Can you share with readers how you developed LitWorld and what was one or two things you have learned about Global Literacy that most surprised you?
I visited a school for HIV/AIDS orphans in Kenya to do teacher training work and saw most profoundly how much children themselves so believe in the power of education not only to change their lives but to save them. They are hungry to learn, so hungry. When I came back home, I started to think about how in this new era literacy is going to be the one way every child can open every door for his or her dreams and how we can best make that happen.
I stated LitWorld three years ago to campaign for this dream. One of the most surprising things I've learned is that while I love schools, they cannot be the only solution. We have to cultivate all families and everyone in the community as literacy leaders too. I think there are going to be lots and lots of ways we can imagine to help all people learn to read and write, whether it's via a mobile phone or by a roving LitWorld Ambassador. Although school was designed to give kids a chance, around the world I too often see kids piling into schools but nothing much is happening there. We cannot rely on schools alone. I want LitWorld to be about learning to read transformationally.
The other surprising thing I learned is that the numbers of illiterate people worldwide are staggering, even more so than I had ever imagined. The official number is 774 million, which is huge to begin with, but I have traveled a great deal in these past three years and both here and everywhere I meet hundreds of people who may be able to decode the aplphabet but are still not reading anywhere near what it would take for them to use reading as a powerful force for change in their own lives.

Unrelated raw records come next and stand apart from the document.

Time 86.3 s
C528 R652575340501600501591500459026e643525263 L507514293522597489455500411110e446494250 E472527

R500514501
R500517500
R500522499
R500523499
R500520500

The numbers are unacceptable. We can change this problem, if we all join together and see this as the Human Rights issue of our time.

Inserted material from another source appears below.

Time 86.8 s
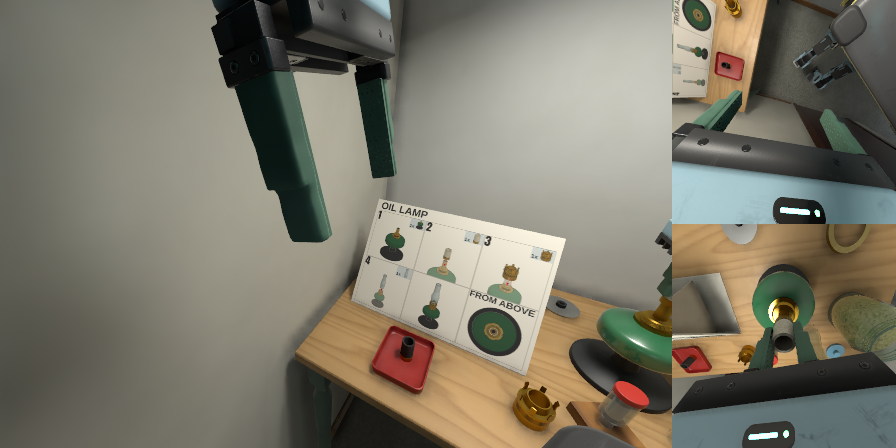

What advice would you give to teachers and librarians who would like to develop joint community literacy initiatives or activities?

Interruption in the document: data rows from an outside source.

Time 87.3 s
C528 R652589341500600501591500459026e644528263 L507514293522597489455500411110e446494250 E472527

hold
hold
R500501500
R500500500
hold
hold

I love this; collaboration is the key in this new era. The internet is powerful but can also be confusing. Please visit us at Litworld.org and we can help you organize for joint community initiatives. Our World Read Aloud Day is in its third year and we need your support for that one!
In a day and age of scripted Language Arts programs and high-stakes testing, some teachers and administrators are hesitant to branch out or deviate from what has been given to them. Yet, for many urban schools, improvement in reading scores are still slow. Where would you advise a teacher or school to begin in supplementing required reading programs in order to support children in developing personal reading habits at school and at home?
The main problem is that children are never given an opportunity to actually read and to build stamina, fluency and enjoyment. They are constantly asked to do activities and responses to reading, which does not improve stamina, probably the key and most underdiscussed aspect of a personal reading life. Teachers simply must give kids more time to read in school. It's actually that simple, truly. Even ten minutes a day of independent reading levels in books they really love, about topics that matter to them, is going to improve test scores, and best of all, give them the idea that having a reading life matters.
With decreasing/disappearing funding for school libraries and librarians - and even public libraries - the classroom library is becoming even more essential. What suggestions or tips would you have for a teacher in creating a basic functional classroom library that can grow over time and address the diversity of his/her students?
Invite your students to help you build the library. Ask them what motivates them as readers and build baskets, bins and on-line resources around those passions. Also, I co-authored a book The Great Eight (Scholastic) that has tons of really cool photos of classroom libraries. These should help in setting up your own! I believe the classroom library is truly essential and should change over the course of the year to reflect our students as growing readers. Access to powerful texts that inspire us as readers and writers is so crucial.